Correlation Between IQ MacKay and Dow Jones
Can any of the company-specific risk be diversified away by investing in both IQ MacKay and Dow Jones at the same time? Although using a correlation coefficient on its own may not help to predict future stock returns, this module helps to understand the diversifiable risk of combining IQ MacKay and Dow Jones into the same portfolio, which is an essential part of the fundamental portfolio management process.
By analyzing existing cross correlation between IQ MacKay Municipal and Dow Jones Industrial, you can compare the effects of market volatilities on IQ MacKay and Dow Jones and check how they will diversify away market risk if combined in the same portfolio for a given time horizon. You can also utilize pair trading strategies of matching a long position in IQ MacKay with a short position of Dow Jones. Check out your portfolio center. Please also check ongoing floating volatility patterns of IQ MacKay and Dow Jones.

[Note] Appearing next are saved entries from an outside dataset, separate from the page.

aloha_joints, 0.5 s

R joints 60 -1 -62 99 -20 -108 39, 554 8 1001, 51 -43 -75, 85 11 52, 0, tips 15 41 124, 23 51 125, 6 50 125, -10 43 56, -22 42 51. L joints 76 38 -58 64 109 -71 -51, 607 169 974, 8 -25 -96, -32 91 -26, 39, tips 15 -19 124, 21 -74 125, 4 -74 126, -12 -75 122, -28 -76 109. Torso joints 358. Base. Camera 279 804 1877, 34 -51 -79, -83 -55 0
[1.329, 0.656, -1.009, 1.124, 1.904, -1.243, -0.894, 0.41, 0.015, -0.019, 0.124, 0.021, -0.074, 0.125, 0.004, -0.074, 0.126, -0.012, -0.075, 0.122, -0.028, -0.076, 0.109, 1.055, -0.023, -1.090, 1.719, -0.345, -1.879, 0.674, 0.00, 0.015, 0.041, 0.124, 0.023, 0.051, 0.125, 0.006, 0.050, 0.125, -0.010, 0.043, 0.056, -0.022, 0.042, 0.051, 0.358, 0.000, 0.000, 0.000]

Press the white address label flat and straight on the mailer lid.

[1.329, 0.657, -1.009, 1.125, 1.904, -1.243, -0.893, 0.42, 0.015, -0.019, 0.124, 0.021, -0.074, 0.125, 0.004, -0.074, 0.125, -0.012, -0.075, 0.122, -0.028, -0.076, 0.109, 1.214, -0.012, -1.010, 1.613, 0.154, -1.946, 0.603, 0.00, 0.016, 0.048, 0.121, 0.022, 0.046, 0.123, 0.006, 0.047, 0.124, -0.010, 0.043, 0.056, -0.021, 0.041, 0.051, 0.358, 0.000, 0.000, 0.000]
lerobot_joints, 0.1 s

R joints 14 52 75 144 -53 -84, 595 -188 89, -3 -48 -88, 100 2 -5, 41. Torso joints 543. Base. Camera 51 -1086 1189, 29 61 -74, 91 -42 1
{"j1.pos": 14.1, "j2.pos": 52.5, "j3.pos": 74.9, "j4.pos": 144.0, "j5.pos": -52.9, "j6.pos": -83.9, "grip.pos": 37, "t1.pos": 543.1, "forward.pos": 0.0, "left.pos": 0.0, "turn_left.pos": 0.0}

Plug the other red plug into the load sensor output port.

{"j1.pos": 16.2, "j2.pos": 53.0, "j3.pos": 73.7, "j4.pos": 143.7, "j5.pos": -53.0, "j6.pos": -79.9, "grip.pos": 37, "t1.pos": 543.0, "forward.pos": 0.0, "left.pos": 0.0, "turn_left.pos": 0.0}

Diversification Opportunities for IQ MacKay and Dow Jones
Good diversification
The 3 months correlation between MMIN and Dow is -0.18. Overlapping area represents the amount of risk that can be diversified away by holding IQ MacKay Municipal and Dow Jones Industrial in the same portfolio, assuming nothing else is changed. The correlation between historical prices or returns on Dow Jones Industrial and IQ MacKay is a relative statistical measure of the degree to which these equity instruments tend to move together. The correlation coefficient measures the extent to which returns on IQ MacKay Municipal are associated (or correlated) with Dow Jones. Values of the correlation coefficient range from -1 to +1, where. The correlation of zero (0) is possible when the price movement of Dow Jones Industrial has no effect on the direction of IQ MacKay i.e., IQ MacKay and Dow Jones go up and down completely randomly.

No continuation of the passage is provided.